With significant penetration of cellular phone ownership throughout the globe, pattern analysis and geospatial predictive analysis provide compelling options for population enumeration and tracking. After the 2010 Haitian earthquake, Digicel, Haiti’s cellular carrier, provided de-identified cell phone data to researchers who applied behavioral algorithms to cell phone locations. With fair accuracy, they tracked population movements to and from Port-au-Prince over time [24]. Unfortunately, delays in data sharing agreements, computational infrastructure construction and analysis resulted in a four-month delay of usable data intended for real time programmatic intervention.

In contrast, in the immediate aftermath of the 2015 Nepalese earthquake, a fortuitous pre-arranged data sharing agreement with NCell and Telecom, the country’s two major cell phone carriers, allowed for a timely release of anonymized call detail records (CDR).
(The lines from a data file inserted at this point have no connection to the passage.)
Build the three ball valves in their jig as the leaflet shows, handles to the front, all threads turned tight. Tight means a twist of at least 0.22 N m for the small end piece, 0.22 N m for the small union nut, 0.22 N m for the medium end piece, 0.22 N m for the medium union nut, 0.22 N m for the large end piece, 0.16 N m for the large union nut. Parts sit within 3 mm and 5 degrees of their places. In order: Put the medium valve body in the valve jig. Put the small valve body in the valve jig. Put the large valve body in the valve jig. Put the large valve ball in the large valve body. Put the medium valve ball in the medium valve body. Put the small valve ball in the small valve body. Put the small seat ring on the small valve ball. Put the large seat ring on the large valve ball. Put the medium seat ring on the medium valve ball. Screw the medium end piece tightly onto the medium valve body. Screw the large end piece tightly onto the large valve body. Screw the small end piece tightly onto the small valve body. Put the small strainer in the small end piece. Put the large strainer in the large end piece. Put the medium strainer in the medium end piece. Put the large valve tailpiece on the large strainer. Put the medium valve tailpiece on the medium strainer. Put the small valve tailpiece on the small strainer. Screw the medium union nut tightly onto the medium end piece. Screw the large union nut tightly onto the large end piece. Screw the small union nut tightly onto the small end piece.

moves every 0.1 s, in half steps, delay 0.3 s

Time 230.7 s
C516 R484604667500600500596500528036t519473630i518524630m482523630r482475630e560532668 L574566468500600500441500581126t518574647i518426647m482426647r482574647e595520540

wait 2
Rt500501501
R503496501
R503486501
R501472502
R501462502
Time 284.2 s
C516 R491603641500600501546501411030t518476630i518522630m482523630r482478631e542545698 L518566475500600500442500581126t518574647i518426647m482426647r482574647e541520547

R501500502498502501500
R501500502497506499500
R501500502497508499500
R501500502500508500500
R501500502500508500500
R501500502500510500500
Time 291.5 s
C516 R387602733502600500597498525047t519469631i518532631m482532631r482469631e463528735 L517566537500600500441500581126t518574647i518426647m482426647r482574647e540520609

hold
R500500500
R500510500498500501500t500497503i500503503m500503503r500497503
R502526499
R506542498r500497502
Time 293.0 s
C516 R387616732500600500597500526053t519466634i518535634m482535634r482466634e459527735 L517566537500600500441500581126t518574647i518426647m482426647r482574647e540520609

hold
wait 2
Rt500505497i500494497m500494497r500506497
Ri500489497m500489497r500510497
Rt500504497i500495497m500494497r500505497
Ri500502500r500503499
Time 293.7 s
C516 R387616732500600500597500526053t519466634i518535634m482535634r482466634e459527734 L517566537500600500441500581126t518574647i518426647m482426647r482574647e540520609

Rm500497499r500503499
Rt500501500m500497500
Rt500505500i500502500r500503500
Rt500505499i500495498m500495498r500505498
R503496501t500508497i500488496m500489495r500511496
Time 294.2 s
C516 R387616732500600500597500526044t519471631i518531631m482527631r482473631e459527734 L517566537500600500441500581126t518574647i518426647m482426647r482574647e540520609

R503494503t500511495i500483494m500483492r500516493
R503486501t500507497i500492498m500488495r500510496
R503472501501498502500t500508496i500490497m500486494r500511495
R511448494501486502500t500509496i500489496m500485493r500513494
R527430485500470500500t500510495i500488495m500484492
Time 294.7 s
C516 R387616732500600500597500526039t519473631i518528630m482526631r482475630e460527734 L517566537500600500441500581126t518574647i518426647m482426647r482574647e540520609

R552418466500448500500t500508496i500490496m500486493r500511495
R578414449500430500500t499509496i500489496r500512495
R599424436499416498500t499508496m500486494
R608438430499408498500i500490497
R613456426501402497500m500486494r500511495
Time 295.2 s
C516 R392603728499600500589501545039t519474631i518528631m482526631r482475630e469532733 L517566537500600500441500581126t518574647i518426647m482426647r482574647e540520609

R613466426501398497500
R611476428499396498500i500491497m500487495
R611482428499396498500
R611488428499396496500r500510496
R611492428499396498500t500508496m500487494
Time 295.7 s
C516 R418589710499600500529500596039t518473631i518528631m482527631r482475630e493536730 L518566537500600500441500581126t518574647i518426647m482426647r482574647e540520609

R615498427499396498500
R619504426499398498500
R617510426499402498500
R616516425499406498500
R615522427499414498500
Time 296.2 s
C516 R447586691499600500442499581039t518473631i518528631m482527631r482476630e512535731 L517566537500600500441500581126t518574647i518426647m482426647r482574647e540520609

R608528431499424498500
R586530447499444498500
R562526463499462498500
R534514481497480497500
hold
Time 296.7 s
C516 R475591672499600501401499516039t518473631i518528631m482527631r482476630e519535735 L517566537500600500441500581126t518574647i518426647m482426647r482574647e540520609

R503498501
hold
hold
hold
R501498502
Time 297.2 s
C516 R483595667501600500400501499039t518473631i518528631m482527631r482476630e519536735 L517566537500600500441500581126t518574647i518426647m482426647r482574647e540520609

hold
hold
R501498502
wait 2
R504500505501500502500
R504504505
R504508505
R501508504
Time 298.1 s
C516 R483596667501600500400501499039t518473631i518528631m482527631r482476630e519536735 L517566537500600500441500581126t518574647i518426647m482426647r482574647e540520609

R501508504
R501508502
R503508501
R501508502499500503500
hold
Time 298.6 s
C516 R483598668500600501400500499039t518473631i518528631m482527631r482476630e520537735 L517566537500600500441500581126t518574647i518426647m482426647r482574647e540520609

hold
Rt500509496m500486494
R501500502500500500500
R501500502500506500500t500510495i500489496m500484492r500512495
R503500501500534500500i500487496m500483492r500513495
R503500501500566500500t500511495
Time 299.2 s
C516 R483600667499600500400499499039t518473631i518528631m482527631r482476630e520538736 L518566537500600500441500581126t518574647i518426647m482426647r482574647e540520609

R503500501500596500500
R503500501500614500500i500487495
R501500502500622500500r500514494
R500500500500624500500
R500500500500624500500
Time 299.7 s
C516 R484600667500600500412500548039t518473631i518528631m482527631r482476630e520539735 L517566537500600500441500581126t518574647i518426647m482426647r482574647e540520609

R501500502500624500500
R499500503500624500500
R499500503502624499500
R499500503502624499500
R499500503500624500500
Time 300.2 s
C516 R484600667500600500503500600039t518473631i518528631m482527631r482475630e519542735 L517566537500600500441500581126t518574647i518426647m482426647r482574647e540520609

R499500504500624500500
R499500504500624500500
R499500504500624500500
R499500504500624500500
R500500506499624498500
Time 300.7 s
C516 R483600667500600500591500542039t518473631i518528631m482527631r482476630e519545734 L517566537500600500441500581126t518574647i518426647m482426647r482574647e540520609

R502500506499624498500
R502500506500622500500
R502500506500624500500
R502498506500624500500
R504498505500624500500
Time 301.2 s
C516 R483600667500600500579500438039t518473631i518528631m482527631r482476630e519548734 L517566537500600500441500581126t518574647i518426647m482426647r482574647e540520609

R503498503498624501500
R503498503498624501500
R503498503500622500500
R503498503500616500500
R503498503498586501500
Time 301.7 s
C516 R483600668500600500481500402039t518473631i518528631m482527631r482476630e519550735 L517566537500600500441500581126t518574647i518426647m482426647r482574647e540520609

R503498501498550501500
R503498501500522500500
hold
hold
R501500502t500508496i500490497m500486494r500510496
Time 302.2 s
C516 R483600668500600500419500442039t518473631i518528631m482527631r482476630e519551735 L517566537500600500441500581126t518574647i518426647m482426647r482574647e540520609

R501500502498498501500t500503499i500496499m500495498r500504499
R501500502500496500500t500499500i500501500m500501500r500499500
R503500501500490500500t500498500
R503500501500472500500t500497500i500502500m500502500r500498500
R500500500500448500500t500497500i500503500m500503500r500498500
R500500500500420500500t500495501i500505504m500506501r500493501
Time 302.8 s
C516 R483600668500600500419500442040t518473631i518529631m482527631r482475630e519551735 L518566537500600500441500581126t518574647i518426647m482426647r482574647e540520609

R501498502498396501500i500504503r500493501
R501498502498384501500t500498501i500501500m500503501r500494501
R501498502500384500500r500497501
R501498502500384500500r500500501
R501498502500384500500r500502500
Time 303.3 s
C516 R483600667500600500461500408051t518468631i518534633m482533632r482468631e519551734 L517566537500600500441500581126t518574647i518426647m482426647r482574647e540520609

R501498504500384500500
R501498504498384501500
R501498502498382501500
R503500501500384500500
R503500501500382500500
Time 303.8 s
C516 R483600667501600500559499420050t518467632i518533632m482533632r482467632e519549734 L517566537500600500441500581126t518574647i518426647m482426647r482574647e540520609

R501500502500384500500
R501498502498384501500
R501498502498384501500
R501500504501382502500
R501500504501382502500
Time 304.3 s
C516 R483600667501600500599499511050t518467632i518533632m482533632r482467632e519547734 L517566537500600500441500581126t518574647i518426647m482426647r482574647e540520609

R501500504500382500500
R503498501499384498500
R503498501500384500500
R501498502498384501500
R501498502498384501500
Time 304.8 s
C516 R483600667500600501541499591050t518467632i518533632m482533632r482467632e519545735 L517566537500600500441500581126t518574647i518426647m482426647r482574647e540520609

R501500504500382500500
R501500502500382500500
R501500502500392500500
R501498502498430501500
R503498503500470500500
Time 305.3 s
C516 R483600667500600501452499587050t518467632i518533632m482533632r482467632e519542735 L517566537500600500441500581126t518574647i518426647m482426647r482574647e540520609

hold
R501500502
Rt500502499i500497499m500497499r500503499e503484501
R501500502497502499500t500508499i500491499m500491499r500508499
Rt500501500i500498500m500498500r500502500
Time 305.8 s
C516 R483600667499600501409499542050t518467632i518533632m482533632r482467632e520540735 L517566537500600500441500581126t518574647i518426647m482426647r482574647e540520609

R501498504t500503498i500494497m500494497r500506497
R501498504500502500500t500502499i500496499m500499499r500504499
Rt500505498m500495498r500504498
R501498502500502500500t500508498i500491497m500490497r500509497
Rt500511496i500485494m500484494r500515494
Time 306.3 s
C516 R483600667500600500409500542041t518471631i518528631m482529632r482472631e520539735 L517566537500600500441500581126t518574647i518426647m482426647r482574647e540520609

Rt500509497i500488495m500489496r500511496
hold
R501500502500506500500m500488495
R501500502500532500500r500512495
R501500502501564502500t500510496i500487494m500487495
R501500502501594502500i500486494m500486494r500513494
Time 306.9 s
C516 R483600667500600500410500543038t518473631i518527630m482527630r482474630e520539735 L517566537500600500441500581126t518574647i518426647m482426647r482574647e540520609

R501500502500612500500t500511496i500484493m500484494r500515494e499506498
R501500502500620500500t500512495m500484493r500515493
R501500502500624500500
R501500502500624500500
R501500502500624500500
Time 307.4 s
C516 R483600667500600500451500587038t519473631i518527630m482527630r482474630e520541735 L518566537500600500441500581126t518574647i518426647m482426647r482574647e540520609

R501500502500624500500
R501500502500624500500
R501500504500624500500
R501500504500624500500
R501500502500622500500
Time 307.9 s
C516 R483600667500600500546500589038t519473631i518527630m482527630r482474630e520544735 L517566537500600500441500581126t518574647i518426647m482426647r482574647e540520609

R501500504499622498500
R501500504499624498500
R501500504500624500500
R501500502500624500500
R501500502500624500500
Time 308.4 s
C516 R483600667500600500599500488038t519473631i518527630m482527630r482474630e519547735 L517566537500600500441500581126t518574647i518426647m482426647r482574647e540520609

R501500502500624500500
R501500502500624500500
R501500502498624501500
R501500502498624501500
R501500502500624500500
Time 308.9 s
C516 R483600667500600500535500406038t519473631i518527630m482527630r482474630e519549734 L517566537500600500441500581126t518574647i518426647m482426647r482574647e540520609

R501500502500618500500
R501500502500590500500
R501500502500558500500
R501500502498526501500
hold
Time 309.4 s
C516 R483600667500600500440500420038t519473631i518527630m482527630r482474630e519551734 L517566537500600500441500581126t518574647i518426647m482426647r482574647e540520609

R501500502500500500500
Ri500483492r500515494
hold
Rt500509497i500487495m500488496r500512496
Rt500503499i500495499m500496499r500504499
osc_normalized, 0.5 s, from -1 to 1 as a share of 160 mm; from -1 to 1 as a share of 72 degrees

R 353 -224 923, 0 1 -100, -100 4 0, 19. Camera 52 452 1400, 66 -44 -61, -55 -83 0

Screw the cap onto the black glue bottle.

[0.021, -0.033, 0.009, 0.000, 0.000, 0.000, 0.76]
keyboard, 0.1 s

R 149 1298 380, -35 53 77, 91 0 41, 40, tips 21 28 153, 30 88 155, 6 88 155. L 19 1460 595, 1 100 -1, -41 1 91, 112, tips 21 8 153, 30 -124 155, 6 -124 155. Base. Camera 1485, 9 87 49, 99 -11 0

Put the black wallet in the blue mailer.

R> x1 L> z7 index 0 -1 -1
Embedded within the CDRs was the point coordinates for the cell tower which were layered with gridded population data from WorldPop [25]. Incorporating temporal and spatial scales into a change matrix to delineate normal (pre-earthquake) population flows from post-earthquake flows, researchers could track population dynamics in real-time, 9 days after the event [26]. For the humanitarian health sector, an accurate understanding of population numbers and dynamics is critical not only for research but also for targeting resources (Fig. 5).

Fig. 5
figure 5

Spatial analysis of percentage of people who remained away from home, 4 months after the 2015 Nepalese earthquake. The map depicts call detail records at the sub-district or village development committee level (VDR) as a percentage of the population that remain displaced from their VDC of cell phone record 4 months after the earthquake. Terms of use: this work is licensed under Creative Commons Attribution License and used unedited. Attributed to Wilson, et al. PLoS Curr Dis, 2016; original version at: http://currents.plos.org/disasters/index.html%3Fp=27109.html

Now, efforts to use geo-tagged social media data to identify endogenous human behavior and track human movement are emerging, and analysts can differentiate the variance in human mobility at differing spatial scales [27]. There is even some evidence that spatial distribution data can be modeled using population-weighted models of opportunity to reflect city-scale human movement [28], a critical tool as humanitarian crises become increasingly urbanized. Thus, while there is tremendous potential for geospatial statistics to transform population enumeration and mobility tracking in complex environments, timely access to information through pre-identified data streams and pre-arranged data sharing agreements is crucial to the relevance of these modalities in the humanitarian space.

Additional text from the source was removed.